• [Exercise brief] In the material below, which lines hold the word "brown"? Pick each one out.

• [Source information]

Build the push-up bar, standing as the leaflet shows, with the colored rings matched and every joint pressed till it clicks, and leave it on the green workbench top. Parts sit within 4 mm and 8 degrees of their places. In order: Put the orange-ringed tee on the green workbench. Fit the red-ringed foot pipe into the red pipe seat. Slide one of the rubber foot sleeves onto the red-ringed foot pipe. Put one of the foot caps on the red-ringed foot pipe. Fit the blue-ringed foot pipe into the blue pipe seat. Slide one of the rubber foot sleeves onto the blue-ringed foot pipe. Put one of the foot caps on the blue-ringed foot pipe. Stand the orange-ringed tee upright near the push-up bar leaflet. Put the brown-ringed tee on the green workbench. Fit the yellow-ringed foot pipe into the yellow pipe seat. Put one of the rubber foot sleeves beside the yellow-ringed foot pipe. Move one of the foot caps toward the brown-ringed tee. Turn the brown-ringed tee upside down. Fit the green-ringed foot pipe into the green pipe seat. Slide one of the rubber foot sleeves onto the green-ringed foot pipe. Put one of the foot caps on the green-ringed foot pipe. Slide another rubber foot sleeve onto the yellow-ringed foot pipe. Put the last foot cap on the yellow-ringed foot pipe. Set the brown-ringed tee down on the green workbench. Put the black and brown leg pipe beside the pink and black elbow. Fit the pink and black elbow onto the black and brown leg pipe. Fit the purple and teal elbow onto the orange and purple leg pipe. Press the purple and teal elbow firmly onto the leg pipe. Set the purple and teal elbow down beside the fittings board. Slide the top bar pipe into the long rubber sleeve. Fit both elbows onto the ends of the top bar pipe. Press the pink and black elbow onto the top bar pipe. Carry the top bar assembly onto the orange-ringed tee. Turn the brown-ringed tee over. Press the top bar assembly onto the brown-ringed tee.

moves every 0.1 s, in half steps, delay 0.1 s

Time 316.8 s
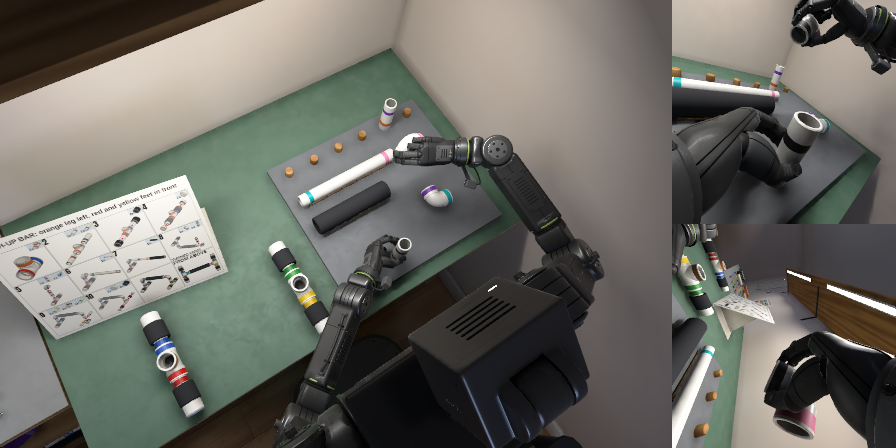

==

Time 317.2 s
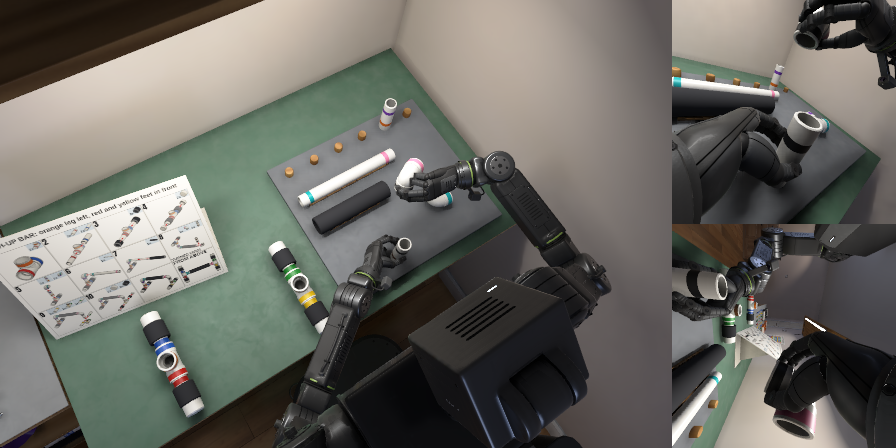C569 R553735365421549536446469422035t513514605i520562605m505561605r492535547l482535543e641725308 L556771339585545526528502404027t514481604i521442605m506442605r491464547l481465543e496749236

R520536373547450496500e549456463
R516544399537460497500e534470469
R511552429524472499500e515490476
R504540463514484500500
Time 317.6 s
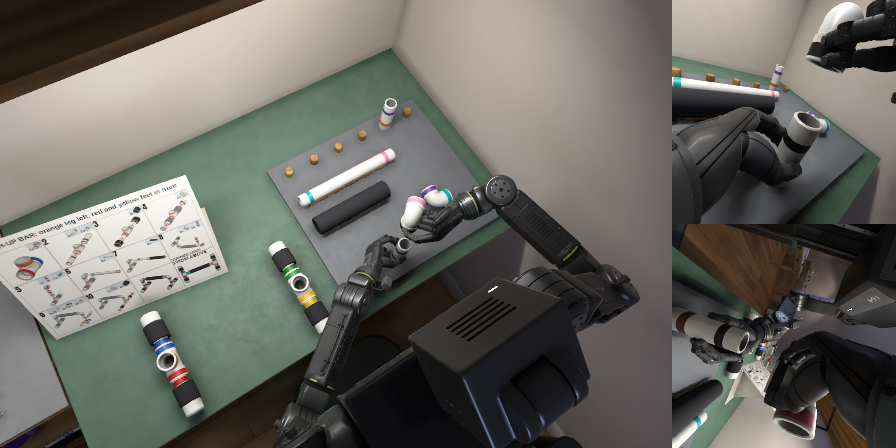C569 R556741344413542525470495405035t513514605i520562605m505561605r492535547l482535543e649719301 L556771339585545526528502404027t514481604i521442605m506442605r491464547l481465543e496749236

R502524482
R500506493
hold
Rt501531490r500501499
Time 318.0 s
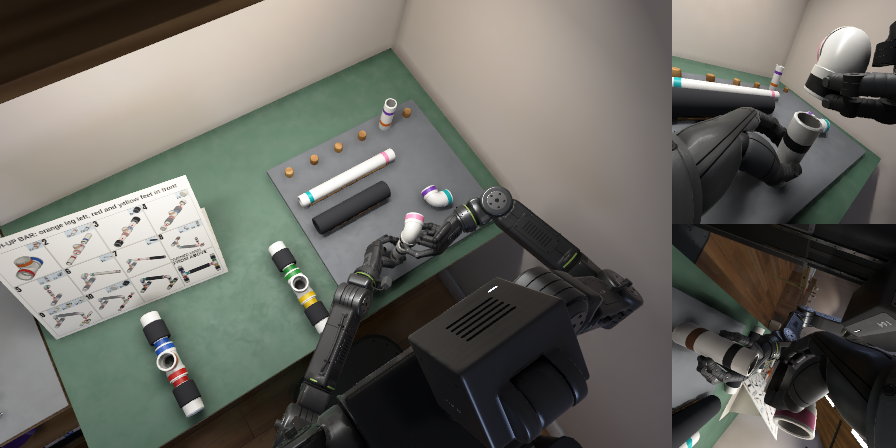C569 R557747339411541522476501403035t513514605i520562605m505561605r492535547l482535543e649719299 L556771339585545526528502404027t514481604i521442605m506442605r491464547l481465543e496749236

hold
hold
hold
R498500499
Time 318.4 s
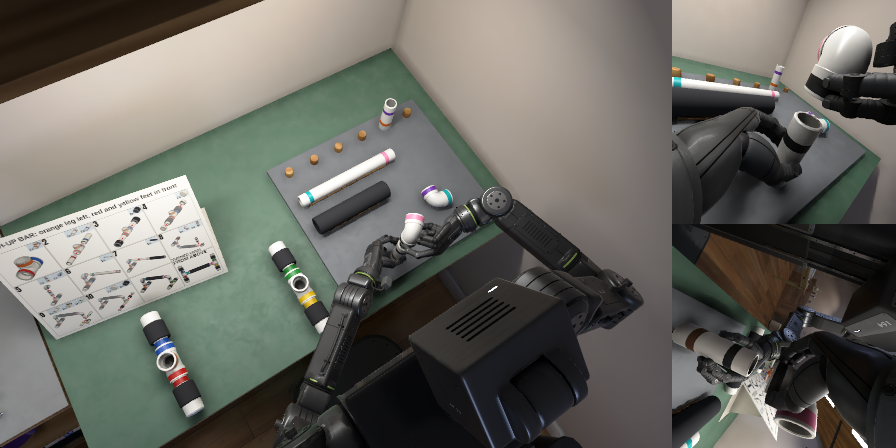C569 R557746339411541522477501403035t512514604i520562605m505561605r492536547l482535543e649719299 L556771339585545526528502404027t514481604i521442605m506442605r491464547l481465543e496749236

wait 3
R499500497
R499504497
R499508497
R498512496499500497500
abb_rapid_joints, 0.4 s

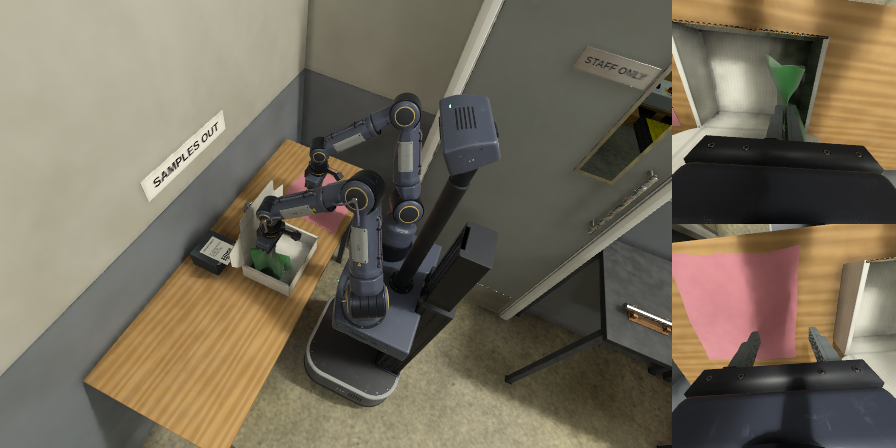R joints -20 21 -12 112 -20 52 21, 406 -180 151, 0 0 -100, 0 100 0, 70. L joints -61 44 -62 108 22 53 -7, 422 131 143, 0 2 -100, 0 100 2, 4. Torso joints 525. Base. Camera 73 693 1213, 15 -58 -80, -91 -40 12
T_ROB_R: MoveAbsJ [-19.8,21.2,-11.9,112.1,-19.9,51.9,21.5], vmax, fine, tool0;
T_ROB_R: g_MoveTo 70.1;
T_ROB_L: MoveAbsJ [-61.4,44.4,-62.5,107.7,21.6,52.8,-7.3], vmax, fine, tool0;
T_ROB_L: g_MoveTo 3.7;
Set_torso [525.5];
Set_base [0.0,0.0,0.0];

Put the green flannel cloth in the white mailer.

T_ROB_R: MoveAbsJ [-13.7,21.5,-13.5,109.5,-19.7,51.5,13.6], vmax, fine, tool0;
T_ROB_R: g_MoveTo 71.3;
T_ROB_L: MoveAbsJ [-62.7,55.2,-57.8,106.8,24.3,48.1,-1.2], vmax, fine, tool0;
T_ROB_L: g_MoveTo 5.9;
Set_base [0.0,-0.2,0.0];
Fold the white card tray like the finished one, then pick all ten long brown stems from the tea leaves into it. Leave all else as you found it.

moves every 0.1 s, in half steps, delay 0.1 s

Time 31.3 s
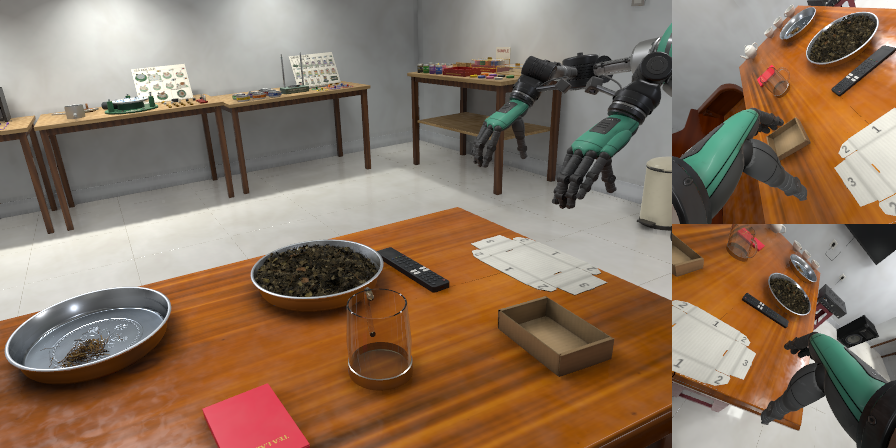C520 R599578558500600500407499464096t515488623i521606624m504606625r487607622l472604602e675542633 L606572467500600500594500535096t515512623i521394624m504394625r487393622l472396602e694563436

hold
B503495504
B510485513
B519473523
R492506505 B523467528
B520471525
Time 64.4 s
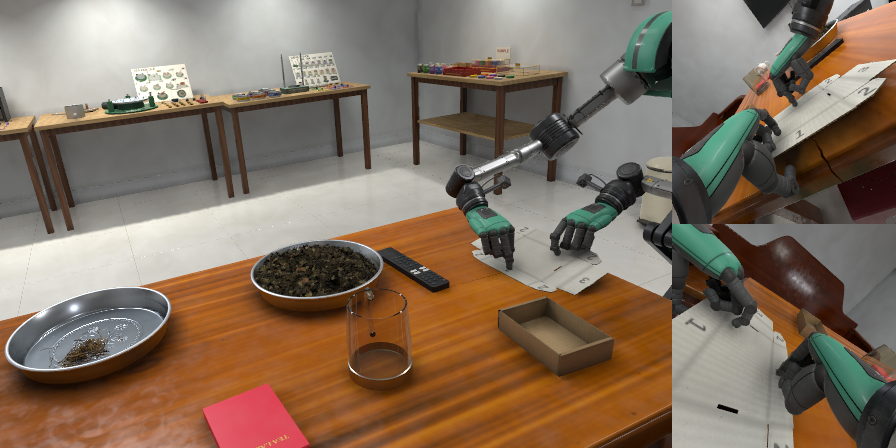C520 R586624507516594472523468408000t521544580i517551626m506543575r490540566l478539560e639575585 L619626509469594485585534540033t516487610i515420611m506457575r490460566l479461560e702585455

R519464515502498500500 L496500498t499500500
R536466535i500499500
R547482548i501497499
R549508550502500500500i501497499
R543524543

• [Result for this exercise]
Build the push-up bar, standing as the leaflet shows, with the colored rings matched and every joint pressed till it clicks, and leave it on the green workbench top. Parts sit within 4 mm and 8 degrees of their places. In order: Put the orange-ringed tee on the green workbench. Fit the red-ringed foot pipe into the red pipe seat. Slide one of the rubber foot sleeves onto the red-ringed foot pipe. Put one of the foot caps on the red-ringed foot pipe. Fit the blue-ringed foot pipe into the blue pipe seat. Slide one of the rubber foot sleeves onto the blue-ringed foot pipe. Put one of the foot caps on the blue-ringed foot pipe. Stand the orange-ringed tee upright near the push-up bar leaflet. Put the brown-ringed tee on the green workbench. Fit the yellow-ringed foot pipe into the yellow pipe seat. Put one of the rubber foot sleeves beside the yellow-ringed foot pipe. Move one of the foot caps toward the brown-ringed tee. Turn the brown-ringed tee upside down. Fit the green-ringed foot pipe into the green pipe seat. Slide one of the rubber foot sleeves onto the green-ringed foot pipe. Put one of the foot caps on the green-ringed foot pipe. Slide another rubber foot sleeve onto the yellow-ringed foot pipe. Put the last foot cap on the yellow-ringed foot pipe. Set the brown-ringed tee down on the green workbench. Put the black and brown leg pipe beside the pink and black elbow. Fit the pink and black elbow onto the black and brown leg pipe. Fit the purple and teal elbow onto the orange and purple leg pipe. Press the purple and teal elbow firmly onto the leg pipe. Set the purple and teal elbow down beside the fittings board. Slide the top bar pipe into the long rubber sleeve. Fit both elbows onto the ends of the top bar pipe. Press the pink and black elbow onto the top bar pipe. Carry the top bar assembly onto the orange-ringed tee. Turn the brown-ringed tee over. Press the top bar assembly onto the brown-ringed tee.
Fold the white card tray like the finished one, then pick all ten long brown stems from the tea leaves into it. Leave all else as you found it.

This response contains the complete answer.